Like many doctors, Berry was only allowed to collect a fraction of the total that was reported given to him in the database. The royalty payments from Johnson & Johnson's DePuy Synthes division, which makes orthopedic devices, went directly to Mayo, which was required by law to share a fraction of the money with Berry. The system doesn't collect royalties on devices invented at Mayo and used on the health system's own patients.

"Relationships with industry are very common, and Mayo encourages and supports relationships with many companies," said Dr. Richard Ehman, vice chairman of the conflict-of-interest review board at Mayo. "We have policies that make sure they are the right kinds of relationships."

Conflict policies

Both Mayo and the University of Minnesota — which employs three of the state's 20 highest compensated doctors in the database — have policies that prohibit a researcher from working as principal investigator of a clinical study if they're also receiving money from the manufacturer.

The university requires about 10,000 staff members to fill out conflict-of-interest disclosures. Typically, several dozen of them rise to the level of requiring formal plans to mitigate the potential for bias, said Lynn Zentner, director of institutional compliance at the university.

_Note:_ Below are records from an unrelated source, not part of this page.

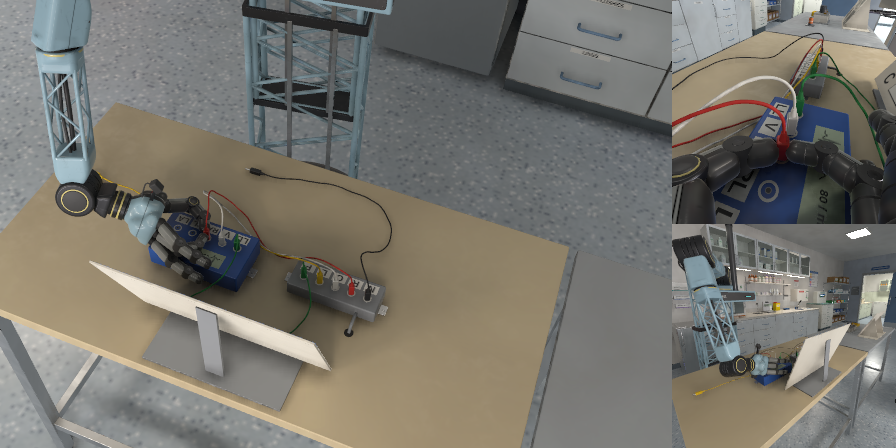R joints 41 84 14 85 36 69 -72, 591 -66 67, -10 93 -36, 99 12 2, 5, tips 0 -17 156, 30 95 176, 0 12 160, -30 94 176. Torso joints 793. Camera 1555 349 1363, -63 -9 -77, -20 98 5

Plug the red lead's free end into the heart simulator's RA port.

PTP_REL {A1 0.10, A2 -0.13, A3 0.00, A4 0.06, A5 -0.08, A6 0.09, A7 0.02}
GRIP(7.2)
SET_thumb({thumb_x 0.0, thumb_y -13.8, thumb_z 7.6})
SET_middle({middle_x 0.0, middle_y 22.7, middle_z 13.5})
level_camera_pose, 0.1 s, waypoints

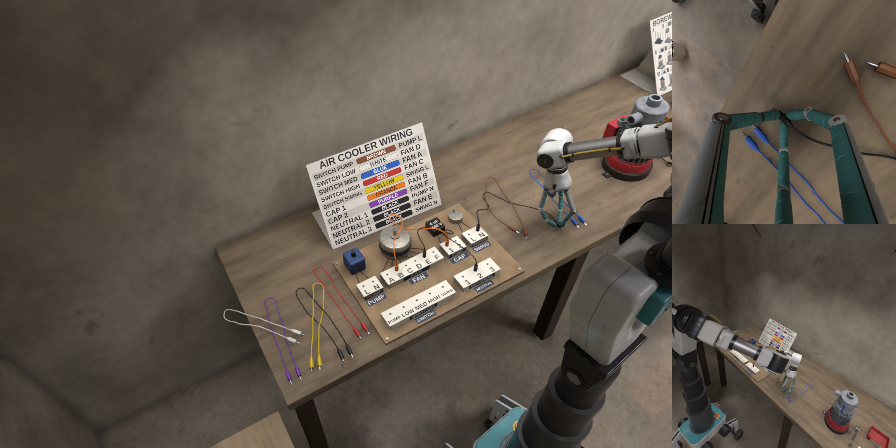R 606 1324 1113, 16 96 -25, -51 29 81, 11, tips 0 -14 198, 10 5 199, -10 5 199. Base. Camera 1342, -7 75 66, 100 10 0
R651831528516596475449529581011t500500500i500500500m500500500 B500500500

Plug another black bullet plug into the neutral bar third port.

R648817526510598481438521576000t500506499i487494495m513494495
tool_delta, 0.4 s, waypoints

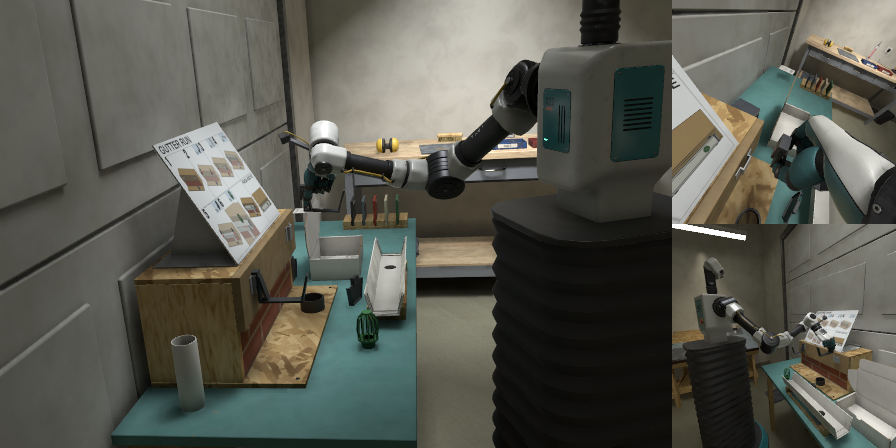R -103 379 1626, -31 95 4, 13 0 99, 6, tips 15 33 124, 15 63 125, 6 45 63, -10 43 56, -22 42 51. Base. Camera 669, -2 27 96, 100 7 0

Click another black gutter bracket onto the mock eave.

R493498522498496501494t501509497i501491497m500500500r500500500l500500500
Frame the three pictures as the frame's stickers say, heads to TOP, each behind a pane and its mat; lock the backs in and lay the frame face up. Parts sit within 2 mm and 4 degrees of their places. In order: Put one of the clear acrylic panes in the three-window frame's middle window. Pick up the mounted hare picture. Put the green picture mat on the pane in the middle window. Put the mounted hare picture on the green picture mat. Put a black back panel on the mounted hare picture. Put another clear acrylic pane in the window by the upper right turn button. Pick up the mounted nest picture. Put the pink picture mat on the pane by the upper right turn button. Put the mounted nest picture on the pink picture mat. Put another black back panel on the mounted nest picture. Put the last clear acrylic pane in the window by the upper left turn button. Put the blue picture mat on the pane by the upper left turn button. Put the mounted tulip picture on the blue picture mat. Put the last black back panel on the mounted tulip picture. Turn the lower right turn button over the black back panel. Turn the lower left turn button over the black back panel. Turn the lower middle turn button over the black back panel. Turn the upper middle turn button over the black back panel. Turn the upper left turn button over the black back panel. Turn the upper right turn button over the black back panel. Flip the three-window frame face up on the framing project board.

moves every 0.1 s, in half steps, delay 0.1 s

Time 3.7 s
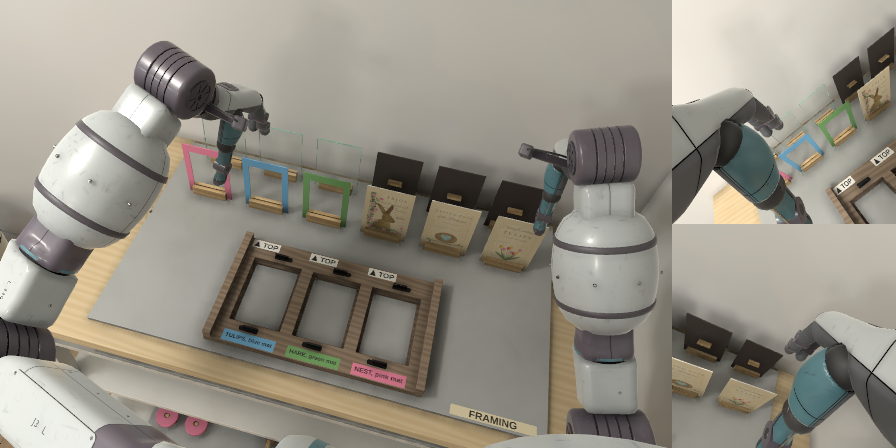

Asked whether university officials have double-checked last week's disclosures against the forms filled out by staff members, Zentner said, "We are the midst of that right now."

Lindstrom, the surgeon-inventor at Minnesota Eye Consultants, said he's a longtime proponent of transparency. He said he always discloses the companies that pay him before he gives speeches, and the clinic is assiduous in making sure that patients are told when they're getting therapies involving companies that pay him.

"I think it's fine. I'm personally quite open about it," he said. "This is an area that is a bit in flux. It can be a challenge to know what is the ideal way to manage these kinds of conflicts, but starting with disclosure is appropriate."